The study examined the laughter style of members of a university fraternity, clubs that tend to treat new members like peasants. The sample group contained an equal mix of “pledges” who’d been members for less than a month; and senior members of at least two years’ standing. The group was recorded telling jokes and teasing one another.

“High-status laughers were more disinhibited,” said Professor Oveis, “willing to take up more space with their voice, versus low-status laughers, who were laughing submissively and were more constrained.”

The laughs were then broken down into short samples and played to 51 different undergraduates, who were able to accurately distinguish the laughter as either dominant or submissive.

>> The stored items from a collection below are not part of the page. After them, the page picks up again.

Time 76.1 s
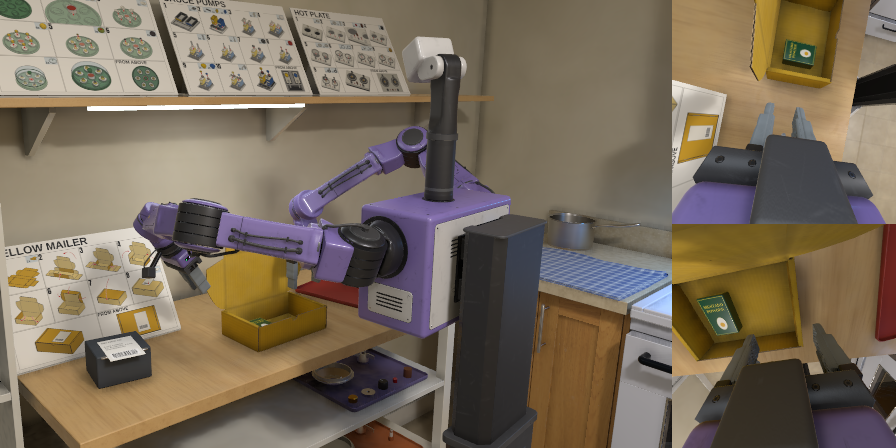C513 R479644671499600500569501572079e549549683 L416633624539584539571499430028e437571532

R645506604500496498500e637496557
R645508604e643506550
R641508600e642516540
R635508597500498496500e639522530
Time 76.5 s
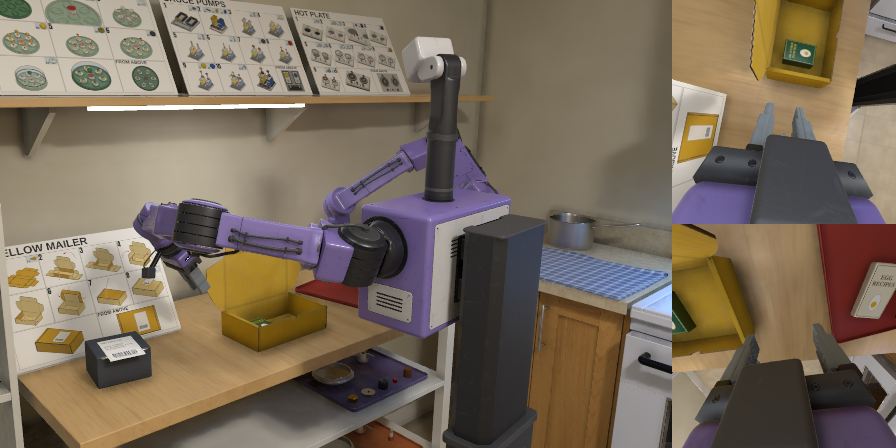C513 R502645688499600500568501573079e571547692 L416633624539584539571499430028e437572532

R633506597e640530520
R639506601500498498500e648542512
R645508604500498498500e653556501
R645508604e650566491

It’s a not a new idea. Aristotle argued that laughter made us feel superior: he based this idea on the employment of dwarves and hunchbacks for comic relief.

Over the last 60 years, laughter research has mushroomed – and there are several international journals that publish nothing hut humour studies.

The meaning and function of laughter has been teased out in so many ways it’s mind-boggling. Online there are hundreds of papers with titles like A Note on the Neuro-Mathematics of Laughter and Mirthful Laughter and Blood Pressure and Laughter and Electroencephalographic Activity.

For some, the holy grail is not just proving laughter shows what type of person you are, but who you are as an individual.

“Laughter and speech differentiate human beings from the animal kingdom,’’ wrote Dr Jean Askenasy, an Israeli neurologist, in a 1987 paper titled The Functions and Dysfunctions of Laughter. Not all Smiles are Created Equal.

Askenasy claimed that “each individual has a very characteristic and stable laughing style”.

Could our laugh be as unique as our fingerprints? The proof will come, one way or the other, as voice recognition technology becomes more sophisticated. A little chuckle might be enough to trip the security door at work. Its’s a cute idea.

Less amusing is the idea that human resource departments will use current laughter research to determine whether you’re telling the truth, your motivations and how well you fit in. So no making with the jokes at that job interview.